Indiana basketball has 48 players in its 1,000-Point Club, while five IU players have scored 2,000 or more points during their college careers.  Calbert Chaney, the Big Ten’s all-time leading scorer, tops the list with 2,613 points and three IU players have collected over 1,000 career rebounds.  The Hoosiers’ biggest conference rival is Purdue, while their most-hated out-of-conference foe is Kentucky.  Indiana has the winningest program in Big Ten history and has more NCAA appearances [38], wins [64] and Final Fours [8] than any school in the conference.  The Hoosiers have won 21 Big Ten crowns, feature four National Player of the Year award recipients and boast seven Naismith Hall of Famers.  Five Hoosiers have won gold medals in Olympic basketball and the program has produced 44 All-Americans.

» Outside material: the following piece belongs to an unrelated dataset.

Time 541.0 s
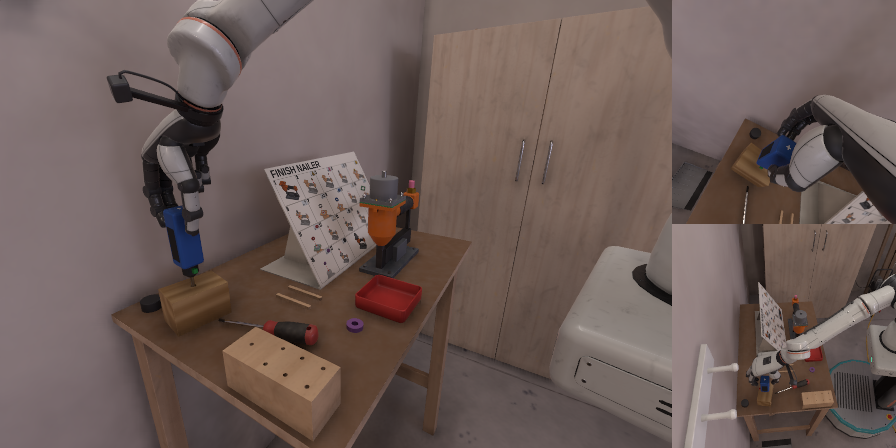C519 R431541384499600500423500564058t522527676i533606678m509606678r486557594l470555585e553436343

IU basketball traditions include candy-striped warm up pants and simple, clean jerseys that do not feature players’ names on the back.  Indiana’s principle is “team over player”—the athletes play for the team on the front of the jersey, not the individual on the back.  IU has never retired a jersey number and their minimalist look is the “anti-Oregon.”  Beginning in the mid-1970s, television broadcasts of Indiana basketball games opened with a lady named “Martha” sweeping the floors of Assembly Hall while whistling and singing the school’s fight song, “Indiana, Our Indiana.”  Today, a copy of the original is shown on the videoboard that hangs above center court just before the Hoosiers take the floor.  During the third timeout of the second half of every home game, IU’s pep band performs the “William Tell Overture,” with cheerleaders racing around the court waving Indiana flags.  Former CBS analyst and Hall of Famer Billy Packer called it, “the greatest timeout in the country.”

This is an important week in Indiana basketball history.  On March 29, 1976, the Hoosiers beat Michigan for the NCAA championship.  Five years later, they downed North Carolina on March 30 to take the title and, on March 31, 1987, Keith Smart hit a baseline jumper to beat Syracuse and give Indiana their third NCAA crown in eleven years.